If you live in Florida, you've likely heard of Rollins College—my school, my home, my favorite place in the state. And, if you know anything at all about the school, especially if you are college age yourself, you've likely heard of the Rollins "type". Rich frat boys and bottle-blonde Lululemon-loving girls fit into what people usually envision.
Now, this sort of stereotype isn't limited to my little college of course. I know from friends at universities all over the country that there is always a "type" and there are always groups that you and your peers are inevitably lumped into by the way you dress, the classes you choose, the extra-curricular activities you take part in, and so on. I have found, both from my own college experiences and from those of friends, that there is usually a specific type that is associated with each university. There is a sort of person that is somehow established as the standard, the norm of the college.
At Rollins, the "type" is usually wealthy, just a touch over-groomed, caucasian, and ranging from upper-middle class to incredibly wealthy. And yet, this sort of person is actually the minority on campus, and even amongst those who are assumed to be a part of "that crowd" many are actually incorrectly placed; set into the group by a snap judgment based on a tone of voice or a pair of leggings with an Omega label. I frequently find myself amongst this number of unfairly stereotyped Rollins students.
I am blonde (naturally, but with highlights), am a big fan of makeup and Starbucks, and appreciate leggings as much as the next girl, so, inevitably I both fit into and perpetuate the "Rollins type". And yet, I, like many others on the campus in the same boat, am not inherently bitchy, pride myself in being genuine, am embarrassingly nerdy, have a pretty good head on my shoulders, and am not disgustingly wealthy (my family is firmly middle class and I am only able to attend Rollins because of oodles of scholarships, savings, and a small but growing pile of student debt).
Yet, even people who have become my close friends in my past three years at Rollins have made comments to me along the lines of, "you are so not what I was expecting when I first saw you", or "I definitely thought you were the typical Rollins girl until I got to know you better". And so, I began to worry that it was my fault; that I was perpetuating some false version of myself that did not at all reflect the sort of person I truly am (the usual millennial crisis). So, naturally, my solution was to dye my hair pink. Not crazy hot pink, just a soft light pink mixed with the blonde, but enough of a weird shift to firmly set me apart from the nonexistent type of girl that people seemed to assume that I was.

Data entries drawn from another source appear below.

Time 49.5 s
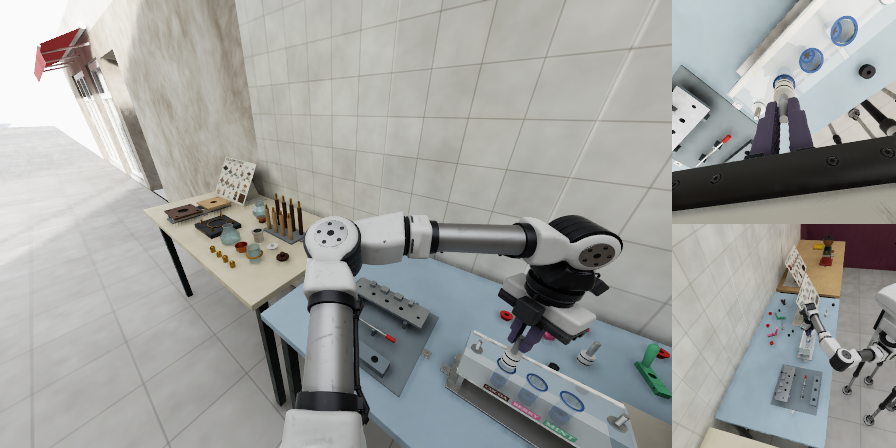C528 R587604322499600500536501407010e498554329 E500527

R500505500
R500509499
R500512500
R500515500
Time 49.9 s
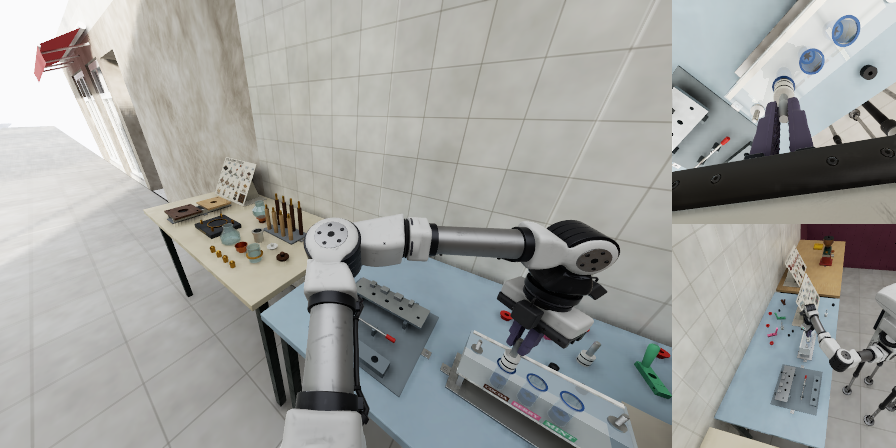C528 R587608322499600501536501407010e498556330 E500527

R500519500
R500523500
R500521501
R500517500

My (briefly) pink hair attempt to break free of stereotypesLea Warren
In addition to this, I found myself displaying my tattoos (2 small ones and a large one on my back) as much as I could, covered my backpack in pins related to Harry Potter, Doctor Who, and a myriad of other dorky fandoms that I adore, and generally did everything I could to push my image away from the stereotype I'd been defined by.
Towards the end of this past summer though, the pink faded from my hair (to those wanting to dye their hair—pink is impossible to keep up with), and with it, I began to shake off the pressures of being on campus. I realized as I prepared to return, blonde once more, to campus for my senior year, and I realized that I absolutely did not want or need to put in the exhaustive efforts of changing myself to look a certain way, simply to avoid false first impressions.
I realized, I like being blonde; in fact, I'm proud to be a blonde with brains and enjoy shattering that stereotype alone. I like drinking Starbucks, and I like when my binders coordinate with my backpack. I'm comfortable in leggings (it's like wearing pjs to class), and beyond all of that, I like completely exceeding people's expectations when they take a moment to talk to me rather than just looking at me as I walk past. I like looking the part of a "Rollins girl" and proving that that means being strong, intelligent, confident, and put together.
With classes starting and everyone jumping back into the swing of things, I encourage students to take a moment to consider if/how you have been stereotyped at their universities and embrace that they are so much more than that. And, once they have embraced that for themselves, I challenge them to give someone else the chance to prove their "type" wrong.